In 1975, she participated in the IX Biennial of Paris with facilities and photographic sequence of the series Glass pieces, life slices, at the invitation of the critic Tomasso Trini. He participated in the exhibition "03 23 03 - Primières Recontres Internationals d'Arte Contemporain", in Montreal, Canada. In 1980 she created the "Almost Cinema" exhibition at the Centro Internazionale di Brera in Milan, Italy; the same show was presented in 1981 at the National Art Foundation (Funarte) in Rio de Janeiro. In 1981, she participated in the IX São Paulo Biennial.
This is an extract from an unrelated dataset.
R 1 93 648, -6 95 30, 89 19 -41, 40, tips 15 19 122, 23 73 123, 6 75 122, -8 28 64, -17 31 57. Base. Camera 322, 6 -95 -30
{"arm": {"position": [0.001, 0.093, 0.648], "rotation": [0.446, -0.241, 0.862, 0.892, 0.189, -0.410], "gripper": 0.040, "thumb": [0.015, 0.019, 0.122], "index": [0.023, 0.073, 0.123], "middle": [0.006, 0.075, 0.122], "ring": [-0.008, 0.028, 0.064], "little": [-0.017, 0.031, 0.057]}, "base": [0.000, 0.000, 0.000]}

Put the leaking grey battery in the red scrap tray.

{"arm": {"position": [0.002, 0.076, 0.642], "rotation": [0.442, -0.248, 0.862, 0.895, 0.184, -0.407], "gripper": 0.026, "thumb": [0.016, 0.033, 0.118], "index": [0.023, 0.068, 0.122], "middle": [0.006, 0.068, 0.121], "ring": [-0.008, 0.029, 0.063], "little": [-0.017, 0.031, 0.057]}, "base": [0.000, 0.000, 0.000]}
Performed in 1984, the individual exhibition of sculptures entitled "Aramões", in Arco Gallery, São Paulo. In 1986, she received the Fulbright-Capes scholarship to conduct research at the Museum of Modern Art (Moma), New York, USA. In 1990, she exhibited the first large sculptures in the individual exhibition at the Art Office Raquel Arnaud, São Paulo, where she presented a catalog with the text "Delicadeza Traumáticas" by Paulo Venâncio Filho. From 1991, she designed several sculptures for specific locations in São Paulo and Belo Horizonte.

She was invited, in 1993, as artist residing by Winnipeg Art Gallery, in Canada. In 1995, she participated in the exhibition "Cartographies", in La Caixa Space, Madrid, Spain. In 1998, she participated in important collectives: Brazilian Art in the Collection of the Museum of Modern Art of São Paulo - recent donations 1996-1998, CCBB, Rio de Janeiro; XXIV International Biennial of São Paulo, etc. In 2000, she worked as an individual at the Hélio Oiticica Art Center, in Rio de Janeiro, and in the "Brazil - 500 years" projects at the Fundação Bienal de São Paulo and Investigations: the work of the artist, at the Itaú Cultural Institute of São Paulo.
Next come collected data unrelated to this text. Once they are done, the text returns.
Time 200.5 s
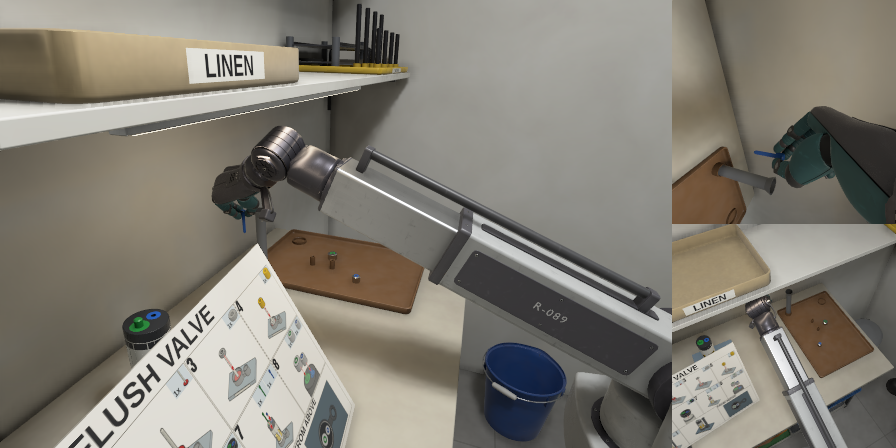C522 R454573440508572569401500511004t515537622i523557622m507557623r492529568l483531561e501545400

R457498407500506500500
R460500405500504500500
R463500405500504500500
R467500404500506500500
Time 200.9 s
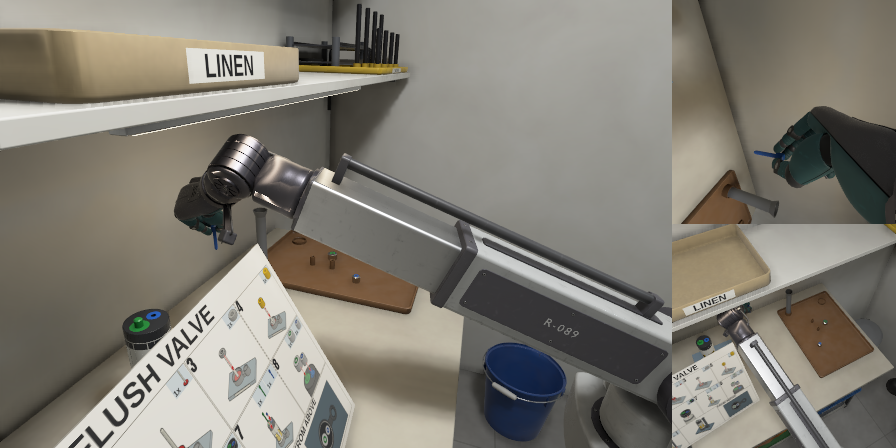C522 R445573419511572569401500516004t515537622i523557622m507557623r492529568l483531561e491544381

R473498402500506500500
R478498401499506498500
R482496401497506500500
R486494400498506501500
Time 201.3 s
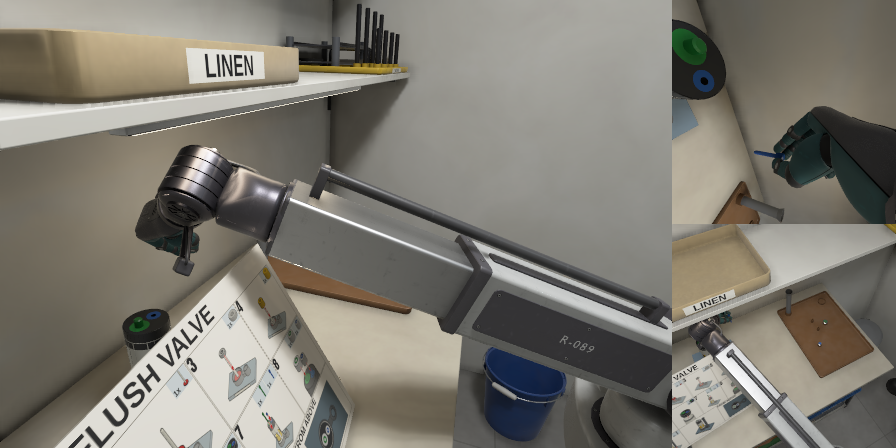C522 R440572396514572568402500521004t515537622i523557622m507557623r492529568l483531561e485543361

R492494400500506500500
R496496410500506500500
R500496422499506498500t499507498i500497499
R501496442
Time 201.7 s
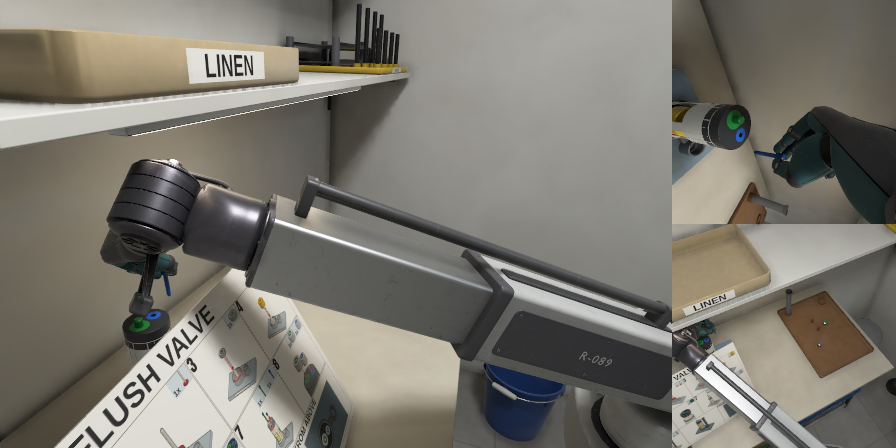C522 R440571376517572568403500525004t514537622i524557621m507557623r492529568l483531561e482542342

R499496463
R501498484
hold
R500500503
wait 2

She held an individual exhibition at the Museum of Contemporary Art (MAC) in Niterói, and at the Marcus Vieira Art Gallery, Belo Horizonte. In 2005, at the V Mercosul Biennial, Porto Alegre, and also at the III Art Forum of the Americas, Belo Horizonte, where she launched the book Atelier Circuit, in his honor, a project coordinated by Fernando Pedro da Silva and Marília Andrés Ribeiro. Her works belong to the collections of MAM / Rio de Janeiro, MAM / São Paulo, MAC / Niterói, Pinacoteca do Estado de São Paulo, National Museum of Fine Arts, Rio de Janeiro, Pampulha Art Museum, Belo Horizonte, Art Museum Contemporary, Porto Alegre, and several foundations and museums from abroad. Present in the main private collections of the country and abroad.
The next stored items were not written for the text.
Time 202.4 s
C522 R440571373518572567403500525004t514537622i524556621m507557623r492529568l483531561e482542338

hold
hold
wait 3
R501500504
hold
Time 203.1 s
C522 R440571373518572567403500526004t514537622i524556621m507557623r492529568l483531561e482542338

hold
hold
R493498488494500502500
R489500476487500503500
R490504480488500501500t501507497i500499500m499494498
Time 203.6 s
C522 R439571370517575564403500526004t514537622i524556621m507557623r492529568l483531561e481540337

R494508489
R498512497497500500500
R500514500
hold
She presented her most recent solo show in a space located in Gabinete se Arte Raquel Arnaud. This show lasted from October 25 through December 8, 2007. The title of this solo show was, "Dynamic Letters" which included two projects by this artist. One was an installation created with transparent polycarbonate, steel cable and concrete. The other was three small-format objects created with steel and nickel. These installations were previously unseen before this show.